The study population had a mean baseline DLQI of 12.2, median PGA of 3, and mean body surface area of 12.5%. About 12% of patients were on biologic or other systemic therapy at enrollment, and 43% had prior exposure to phototherapy. Estimated travel time for phototherapy was 59 minutes, and the patient copay averaged $21.60.
The primary analysis showed that 32.8% of patients treated at home achieved a PGA rating of 0/1 as compared with 25.6% of patients randomized to office-based therapy (P<0.0001). Home-based therapy demonstrated noninferiority across all skin types, with the largest difference among patients with skin type V/VI (33.3% vs 14.6%, P=0.0001).
More than half (52.6%) of patients treated at home met the second primary outcome of DLQI ≤5 as compared with 33.6% of patients treated in an office (P<0.0001). Results were similar across all skin types.
Home phototherapy was associated with significantly more treatment sessions over the 12-week period (26.82 vs 17.95, P<0.0001). At-home treatment was associated with a higher cumulative phototherapy dose (31.43 vs 17.27 joules, P<0.0001).

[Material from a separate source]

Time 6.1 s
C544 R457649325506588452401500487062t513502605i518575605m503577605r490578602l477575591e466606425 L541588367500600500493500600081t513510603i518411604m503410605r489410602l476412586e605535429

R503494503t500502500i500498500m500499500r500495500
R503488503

Four patients in the office cohort had serious adverse events (breast cancer, osteosarcoma, chest pain, wound infection) versus five events in three patients with home therapy (substance abuse, neuropathy, malnutrition, COVID-related death, and hypertension).
Disclosures
The study was supported by the Patient-Centered Outcomes Research Institute. Collaborators included the National Psoriasis Foundation and Daavlin, which provided the home phototherapy equipment.
Gelfand disclosed relationships with AbbVie, Bristol Myers Squibb, Boehringer Ingelheim, FIDE, GSK, Lilly, LEO, MoonLake, Janssen, Novartis, Pfizer, UCB, and Amgen.
Primary Source
American Academy of Dermatology
Gelfand JM, et al "The light treatment effectiveness (LITE) study: A pragmatic trial of home versus office-based narrow band ultraviolet B phototherapy for the treatment of psoriasis in the United States" AAD 2024; Late-Breaking Abstract.